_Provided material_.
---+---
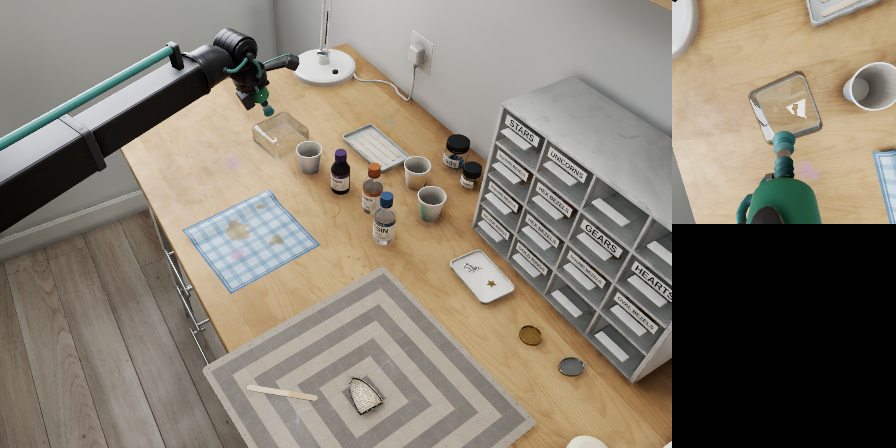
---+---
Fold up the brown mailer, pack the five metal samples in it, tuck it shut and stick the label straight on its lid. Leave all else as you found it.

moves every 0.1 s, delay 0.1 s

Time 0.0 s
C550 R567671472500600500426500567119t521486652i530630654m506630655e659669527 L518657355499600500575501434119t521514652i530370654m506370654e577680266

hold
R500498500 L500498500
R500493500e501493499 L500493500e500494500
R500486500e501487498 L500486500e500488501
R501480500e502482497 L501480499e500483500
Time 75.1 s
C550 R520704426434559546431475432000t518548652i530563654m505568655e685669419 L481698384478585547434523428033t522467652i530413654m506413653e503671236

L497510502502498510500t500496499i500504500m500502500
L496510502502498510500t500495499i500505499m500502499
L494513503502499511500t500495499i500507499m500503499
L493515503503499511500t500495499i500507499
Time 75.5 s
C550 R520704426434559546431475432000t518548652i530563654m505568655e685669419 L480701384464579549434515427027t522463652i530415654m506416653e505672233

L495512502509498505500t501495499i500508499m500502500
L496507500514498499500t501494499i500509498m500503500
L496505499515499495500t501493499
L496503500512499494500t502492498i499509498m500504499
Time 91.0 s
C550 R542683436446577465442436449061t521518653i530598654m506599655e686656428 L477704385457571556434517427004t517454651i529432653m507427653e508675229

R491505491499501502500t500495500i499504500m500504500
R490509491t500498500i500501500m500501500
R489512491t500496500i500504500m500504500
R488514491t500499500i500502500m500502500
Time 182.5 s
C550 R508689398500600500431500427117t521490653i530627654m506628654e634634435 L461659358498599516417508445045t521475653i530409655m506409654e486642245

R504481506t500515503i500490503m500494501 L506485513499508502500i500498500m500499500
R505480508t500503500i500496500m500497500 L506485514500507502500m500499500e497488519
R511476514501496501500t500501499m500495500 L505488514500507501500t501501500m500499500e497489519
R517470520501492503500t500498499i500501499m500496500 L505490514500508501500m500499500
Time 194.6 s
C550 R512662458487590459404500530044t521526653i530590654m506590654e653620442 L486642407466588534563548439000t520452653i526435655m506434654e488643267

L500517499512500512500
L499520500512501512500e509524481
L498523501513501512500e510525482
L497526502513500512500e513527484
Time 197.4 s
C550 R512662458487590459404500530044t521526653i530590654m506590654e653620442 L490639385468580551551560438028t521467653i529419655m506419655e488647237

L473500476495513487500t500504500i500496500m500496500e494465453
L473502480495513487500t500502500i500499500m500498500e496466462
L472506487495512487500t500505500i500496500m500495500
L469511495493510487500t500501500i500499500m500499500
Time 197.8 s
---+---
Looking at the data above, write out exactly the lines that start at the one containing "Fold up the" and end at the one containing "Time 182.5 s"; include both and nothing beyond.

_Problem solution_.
Fold up the brown mailer, pack the five metal samples in it, tuck it shut and stick the label straight on its lid. Leave all else as you found it.

moves every 0.1 s, delay 0.1 s

Time 0.0 s
C550 R567671472500600500426500567119t521486652i530630654m506630655e659669527 L518657355499600500575501434119t521514652i530370654m506370654e577680266

hold
R500498500 L500498500
R500493500e501493499 L500493500e500494500
R500486500e501487498 L500486500e500488501
R501480500e502482497 L501480499e500483500
Time 75.1 s
C550 R520704426434559546431475432000t518548652i530563654m505568655e685669419 L481698384478585547434523428033t522467652i530413654m506413653e503671236

L497510502502498510500t500496499i500504500m500502500
L496510502502498510500t500495499i500505499m500502499
L494513503502499511500t500495499i500507499m500503499
L493515503503499511500t500495499i500507499
Time 75.5 s
C550 R520704426434559546431475432000t518548652i530563654m505568655e685669419 L480701384464579549434515427027t522463652i530415654m506416653e505672233

L495512502509498505500t501495499i500508499m500502500
L496507500514498499500t501494499i500509498m500503500
L496505499515499495500t501493499
L496503500512499494500t502492498i499509498m500504499
Time 91.0 s
C550 R542683436446577465442436449061t521518653i530598654m506599655e686656428 L477704385457571556434517427004t517454651i529432653m507427653e508675229

R491505491499501502500t500495500i499504500m500504500
R490509491t500498500i500501500m500501500
R489512491t500496500i500504500m500504500
R488514491t500499500i500502500m500502500
Time 182.5 s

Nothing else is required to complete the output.